= Nike Women's Advertising =

Nike Women's Advertising is Nike advertisements towards women.

Although Nike started aggressively advertising towards women in the 1990s, they were not the first athletic company to promote their products towards women. According to Shelly Lucas's article, "Nike's Commercial Solution: Girls, Sneakers, and Salvation", "In 1981, Reebok, one of Nike's competitors in the athletic shoe industry, chose to make women its primary target market." Because aerobics became popular among women, Reebok pursued that opportunity by advertising towards women. Nike executives, however, did not view aerobics as a sport, and as a result, did not immediately take advantage of the opportunity.

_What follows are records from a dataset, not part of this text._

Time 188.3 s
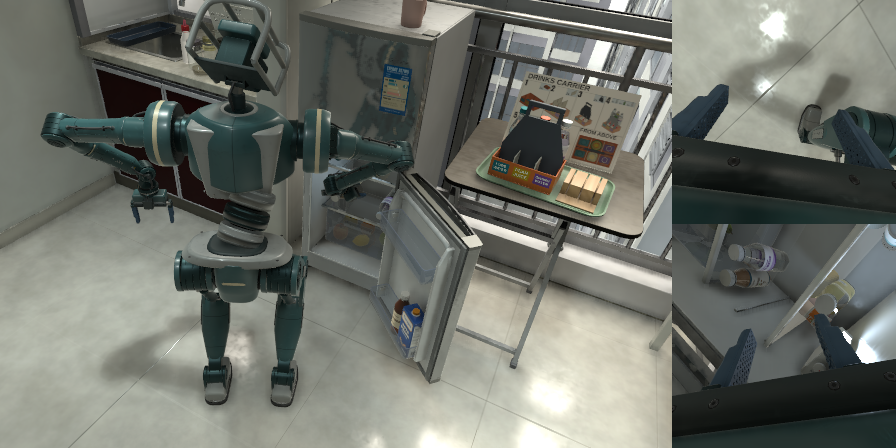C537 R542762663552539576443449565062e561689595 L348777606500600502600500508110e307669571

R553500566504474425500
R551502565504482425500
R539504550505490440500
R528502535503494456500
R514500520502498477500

Eventually, Reebok's strategic move to advertise towards women proved to be a success, showing a 13% rise in market share (while Nike's market share was declining by 28%). Prior to 1987, there were no Nike advertisements directed toward women, because it was believed that it would compromise Nike’s authentic and serious sports image. Finally, in 1987, Nike slowly changed course, with more women in its advertisements, but it was not really until the 1990s that it ramped up its focus on woman as an athlete, to compete with Reebok. Initially, ads in 1987 were too aggressive and failed to appeal to women. Nevertheless, many people considered the 1987 ads to be a failure. Three years later, Nike advertised in a different way, this time creating ads that targeted women’s emotions, and giving them a feeling, and sense, of community. According to Shelly Lucas, Nike created a team of
   ...about 40 female employees from various Nike, and Wieden & Kennedy (Nike's advertising agency) departments, and let this team work "together on new women’s campaign". This team of women eventually created advertising campaigns revolving around three "big ideas": empowerment, entitlement, and product emphasis; these became influential among women throughout the nation, according to Jean Grow and Joyce Wolburg.